Rock Joint Rate (RJR); a new method for performance prediction of tunnel boring machines (TBMs) in hard rocks

Abstract

Rock Joint Rate (RJR) is a novel method for predicting the penetration rate (PR) of tunnel boring machines (TBMs) in hard rock environments. This model is devised based on a combination of geological and operational data obtained from a number of tunnels excavated in igneous and sedimentary rocks. The Geological condition, TBM excavation parameters and the tunnel diameter are regarded as the main input parameters in the RJR method. The rock mass uniaxial compressive strength (UCS) and the discontinuities' characteristics along the tunnel excavation axis including the number, frequency, orientation, spacing and aperture of the joints are the principle geological parameters.

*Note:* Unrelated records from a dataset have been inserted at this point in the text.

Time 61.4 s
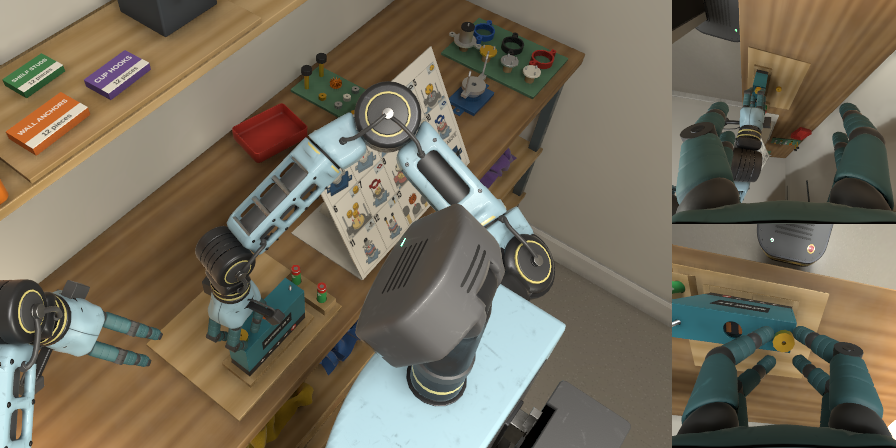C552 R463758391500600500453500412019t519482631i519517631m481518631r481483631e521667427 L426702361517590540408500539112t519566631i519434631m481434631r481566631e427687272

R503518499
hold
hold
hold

In addition, the machine thrust force and the cutterhead rotation speed (RPM) have been introduced as the main involved operational parameters of the machine. Easy to use input parameters, the simple investigation procedure, not requiring complicated laboratory tests and the capability to control the overall costs of a project as well as precise estimations of the operation time by dint of accurate determination of penetration rate (PR) are the main advantages of the proposed RJR model. In this method, a number of indices including the machine stress index (MS), strength ratio (SR), raw penetration rate (PRw) and basic penetration rate (PRb), which are derived from the integration of the main input parameters in RJR model are defined for evaluating the penetration rate of the machine. Overall, in this research, around 140,000 performance databases corresponding to 22,300 boring strokes of three different tunnels with a total excavated length of about 19 km were utilized to validate the proposed RJR model. According to the acquired results in this study, the estimated value of PR by the suggested method of RJR (PRRJR) shows a good agreement with the field penetration rates (PRField). Therefore, this model can be employed as a new method for predicting the penetration rate of TBMs in hard rocks.